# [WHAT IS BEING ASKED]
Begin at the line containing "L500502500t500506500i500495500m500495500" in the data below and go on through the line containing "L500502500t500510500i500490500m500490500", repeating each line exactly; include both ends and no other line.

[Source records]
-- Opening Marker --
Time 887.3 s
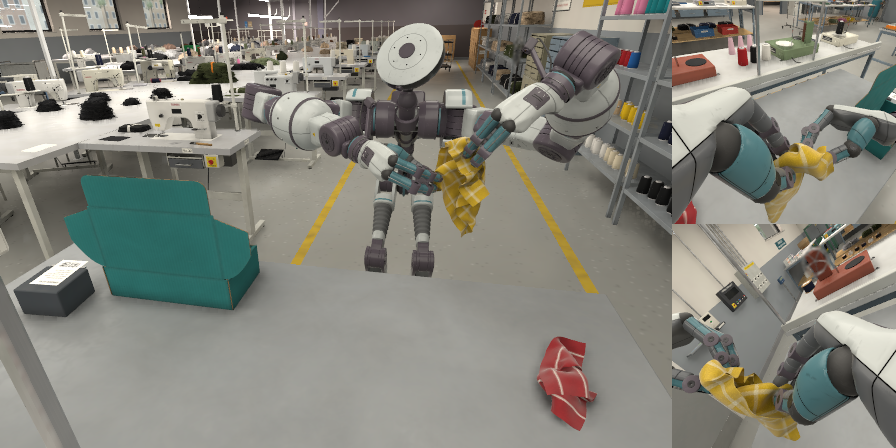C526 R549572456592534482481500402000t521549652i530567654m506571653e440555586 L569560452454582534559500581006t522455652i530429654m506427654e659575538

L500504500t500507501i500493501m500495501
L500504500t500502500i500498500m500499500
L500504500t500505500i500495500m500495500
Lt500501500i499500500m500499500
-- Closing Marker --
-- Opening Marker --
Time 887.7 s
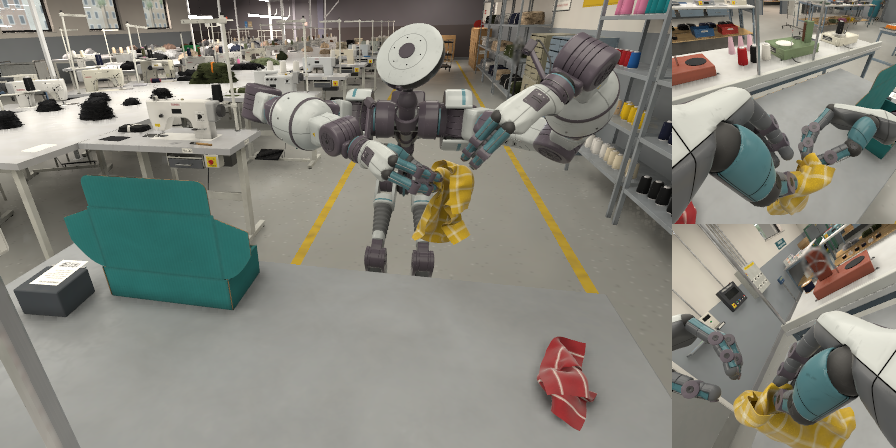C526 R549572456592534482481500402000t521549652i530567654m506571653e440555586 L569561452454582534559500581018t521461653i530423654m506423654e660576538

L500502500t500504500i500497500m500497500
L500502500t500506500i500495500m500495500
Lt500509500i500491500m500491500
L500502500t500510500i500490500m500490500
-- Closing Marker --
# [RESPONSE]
L500502500t500506500i500495500m500495500
Lt500509500i500491500m500491500
L500502500t500510500i500490500m500490500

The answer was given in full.